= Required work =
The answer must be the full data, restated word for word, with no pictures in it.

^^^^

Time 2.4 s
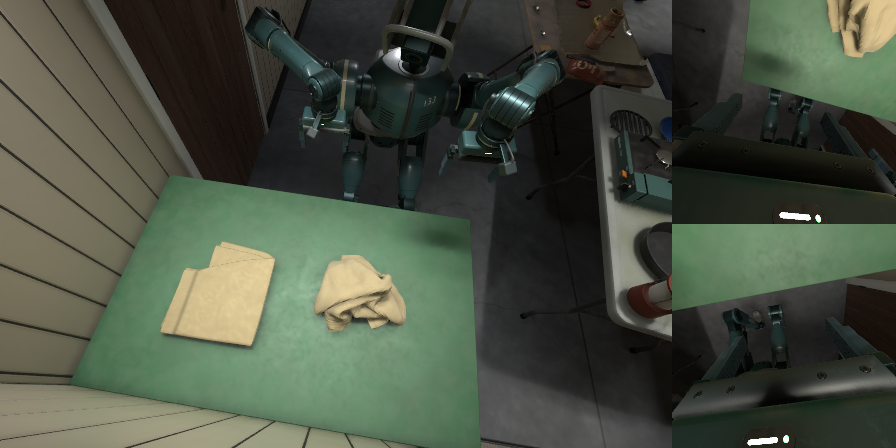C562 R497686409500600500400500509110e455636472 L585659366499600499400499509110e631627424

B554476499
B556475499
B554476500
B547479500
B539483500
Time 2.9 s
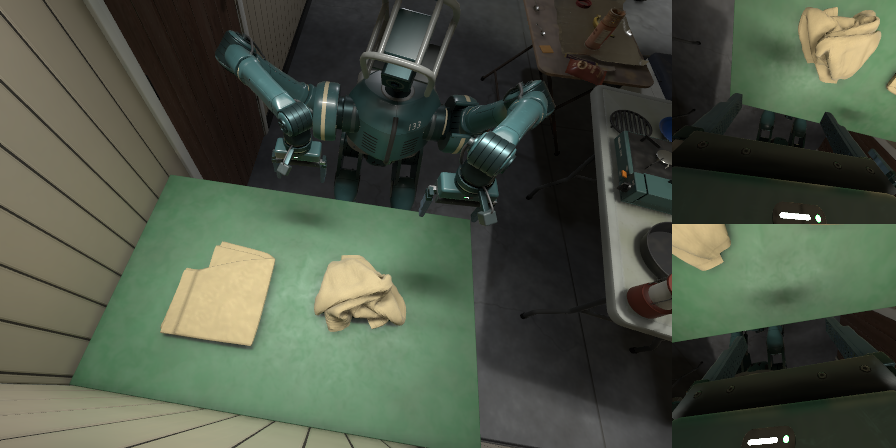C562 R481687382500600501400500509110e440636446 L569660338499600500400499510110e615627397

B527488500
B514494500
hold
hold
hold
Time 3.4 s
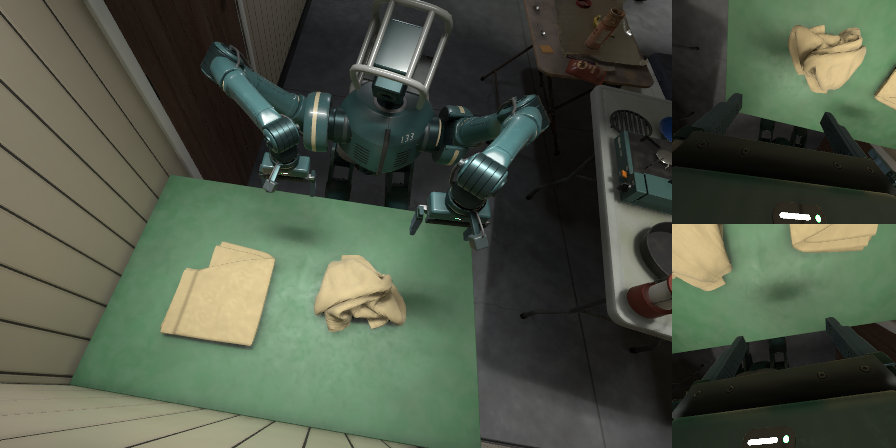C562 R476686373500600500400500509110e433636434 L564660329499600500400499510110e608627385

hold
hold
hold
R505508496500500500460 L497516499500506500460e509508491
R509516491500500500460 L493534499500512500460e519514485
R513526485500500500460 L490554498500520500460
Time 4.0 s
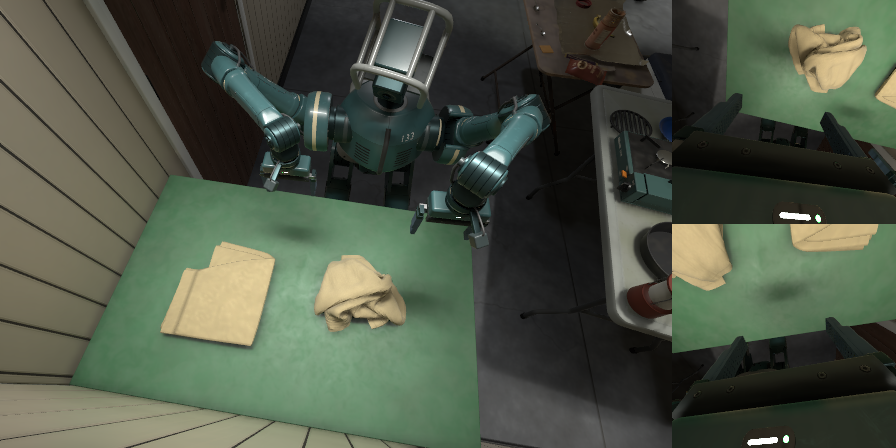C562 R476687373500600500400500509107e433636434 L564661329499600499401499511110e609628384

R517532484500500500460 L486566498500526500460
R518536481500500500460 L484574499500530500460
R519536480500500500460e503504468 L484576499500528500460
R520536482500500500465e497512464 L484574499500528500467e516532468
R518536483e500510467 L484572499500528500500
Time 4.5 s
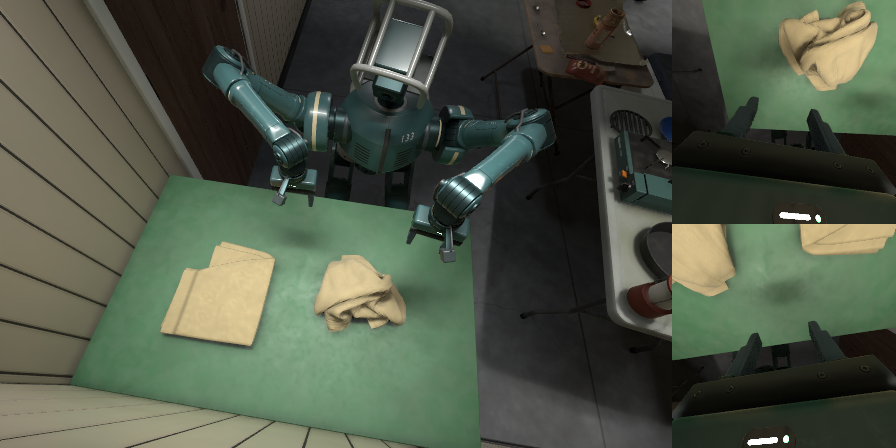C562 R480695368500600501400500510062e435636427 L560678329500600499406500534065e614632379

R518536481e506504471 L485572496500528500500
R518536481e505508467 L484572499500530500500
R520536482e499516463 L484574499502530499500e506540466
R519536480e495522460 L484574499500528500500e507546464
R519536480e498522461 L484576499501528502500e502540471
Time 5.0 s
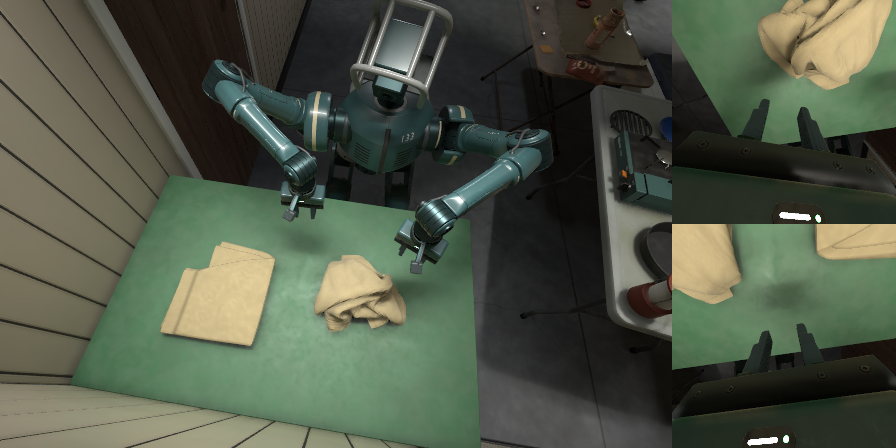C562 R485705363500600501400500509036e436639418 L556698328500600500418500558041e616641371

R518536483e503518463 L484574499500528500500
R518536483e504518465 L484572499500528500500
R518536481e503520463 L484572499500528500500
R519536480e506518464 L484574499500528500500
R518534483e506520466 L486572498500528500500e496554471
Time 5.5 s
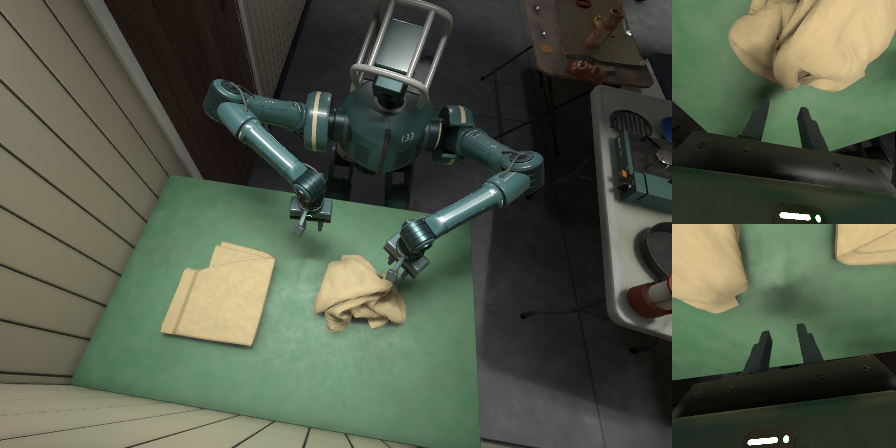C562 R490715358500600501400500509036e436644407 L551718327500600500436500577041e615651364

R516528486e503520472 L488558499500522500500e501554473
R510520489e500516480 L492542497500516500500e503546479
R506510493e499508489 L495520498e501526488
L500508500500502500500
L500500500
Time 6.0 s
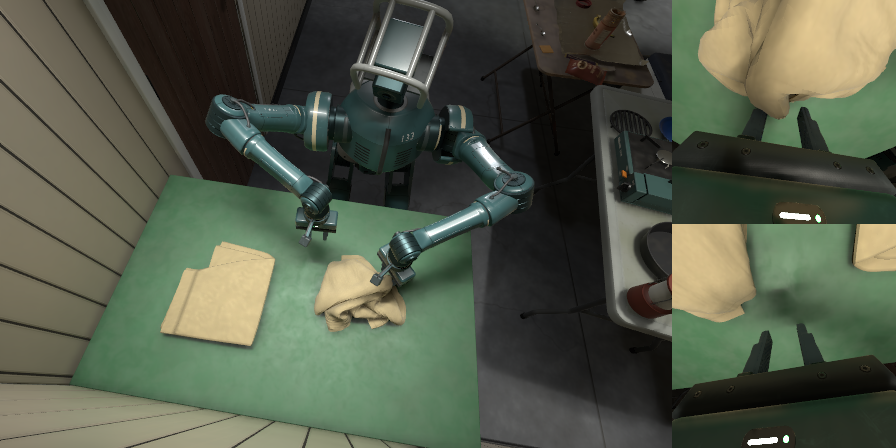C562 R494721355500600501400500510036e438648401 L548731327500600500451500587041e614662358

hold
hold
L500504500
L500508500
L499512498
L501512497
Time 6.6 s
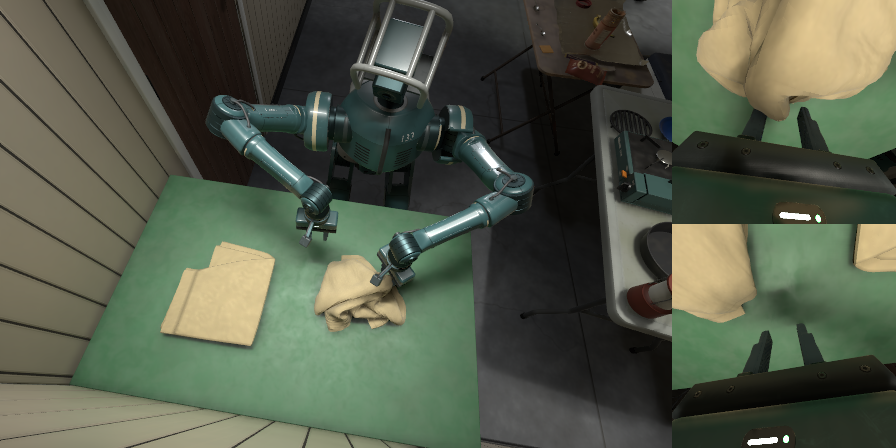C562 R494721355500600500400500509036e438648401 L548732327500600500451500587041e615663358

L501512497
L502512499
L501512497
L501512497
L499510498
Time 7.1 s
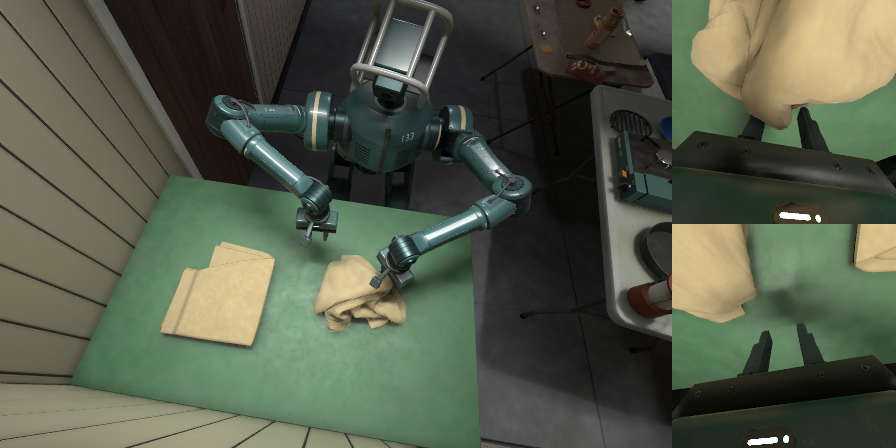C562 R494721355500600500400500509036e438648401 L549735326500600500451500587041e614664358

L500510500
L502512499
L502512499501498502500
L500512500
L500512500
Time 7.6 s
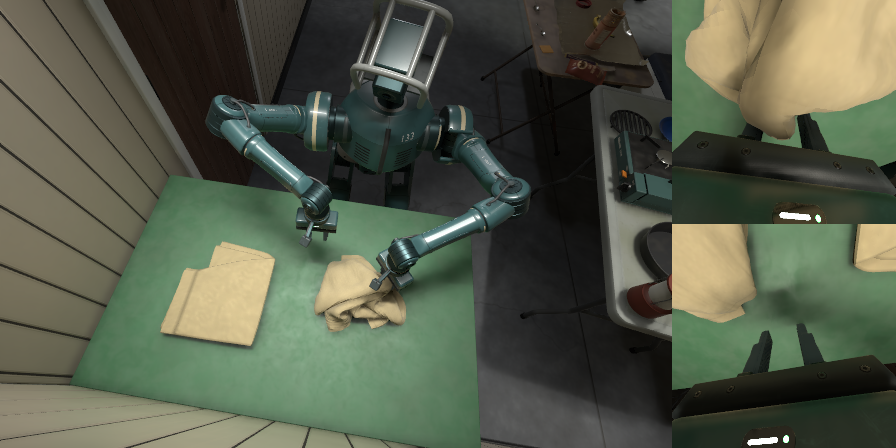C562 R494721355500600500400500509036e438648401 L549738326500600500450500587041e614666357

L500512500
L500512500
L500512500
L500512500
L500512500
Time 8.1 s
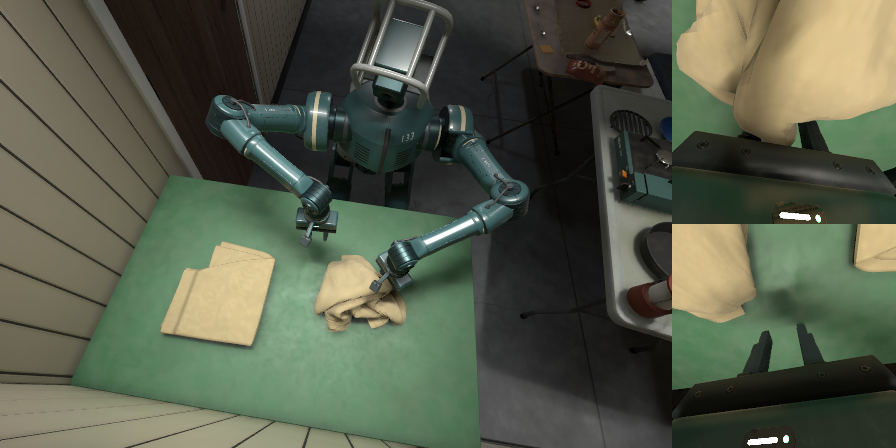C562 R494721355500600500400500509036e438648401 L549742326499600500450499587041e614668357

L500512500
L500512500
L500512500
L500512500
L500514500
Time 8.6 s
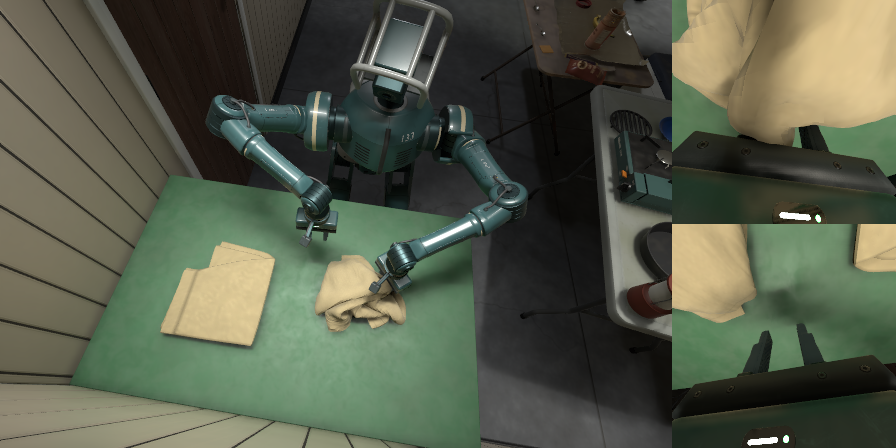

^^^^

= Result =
Time 2.4 s
C562 R497686409500600500400500509110e455636472 L585659366499600499400499509110e631627424

B554476499
B556475499
B554476500
B547479500
B539483500
Time 2.9 s
C562 R481687382500600501400500509110e440636446 L569660338499600500400499510110e615627397

B527488500
B514494500
hold
hold
hold
Time 3.4 s
C562 R476686373500600500400500509110e433636434 L564660329499600500400499510110e608627385

hold
hold
hold
R505508496500500500460 L497516499500506500460e509508491
R509516491500500500460 L493534499500512500460e519514485
R513526485500500500460 L490554498500520500460
Time 4.0 s
C562 R476687373500600500400500509107e433636434 L564661329499600499401499511110e609628384

R517532484500500500460 L486566498500526500460
R518536481500500500460 L484574499500530500460
R519536480500500500460e503504468 L484576499500528500460
R520536482500500500465e497512464 L484574499500528500467e516532468
R518536483e500510467 L484572499500528500500
Time 4.5 s
C562 R480695368500600501400500510062e435636427 L560678329500600499406500534065e614632379

R518536481e506504471 L485572496500528500500
R518536481e505508467 L484572499500530500500
R520536482e499516463 L484574499502530499500e506540466
R519536480e495522460 L484574499500528500500e507546464
R519536480e498522461 L484576499501528502500e502540471
Time 5.0 s
C562 R485705363500600501400500509036e436639418 L556698328500600500418500558041e616641371

R518536483e503518463 L484574499500528500500
R518536483e504518465 L484572499500528500500
R518536481e503520463 L484572499500528500500
R519536480e506518464 L484574499500528500500
R518534483e506520466 L486572498500528500500e496554471
Time 5.5 s
C562 R490715358500600501400500509036e436644407 L551718327500600500436500577041e615651364

R516528486e503520472 L488558499500522500500e501554473
R510520489e500516480 L492542497500516500500e503546479
R506510493e499508489 L495520498e501526488
L500508500500502500500
L500500500
Time 6.0 s
C562 R494721355500600501400500510036e438648401 L548731327500600500451500587041e614662358

hold
hold
L500504500
L500508500
L499512498
L501512497
Time 6.6 s
C562 R494721355500600500400500509036e438648401 L548732327500600500451500587041e615663358

L501512497
L502512499
L501512497
L501512497
L499510498
Time 7.1 s
C562 R494721355500600500400500509036e438648401 L549735326500600500451500587041e614664358

L500510500
L502512499
L502512499501498502500
L500512500
L500512500
Time 7.6 s
C562 R494721355500600500400500509036e438648401 L549738326500600500450500587041e614666357

L500512500
L500512500
L500512500
L500512500
L500512500
Time 8.1 s
C562 R494721355500600500400500509036e438648401 L549742326499600500450499587041e614668357

L500512500
L500512500
L500512500
L500512500
L500514500
Time 8.6 s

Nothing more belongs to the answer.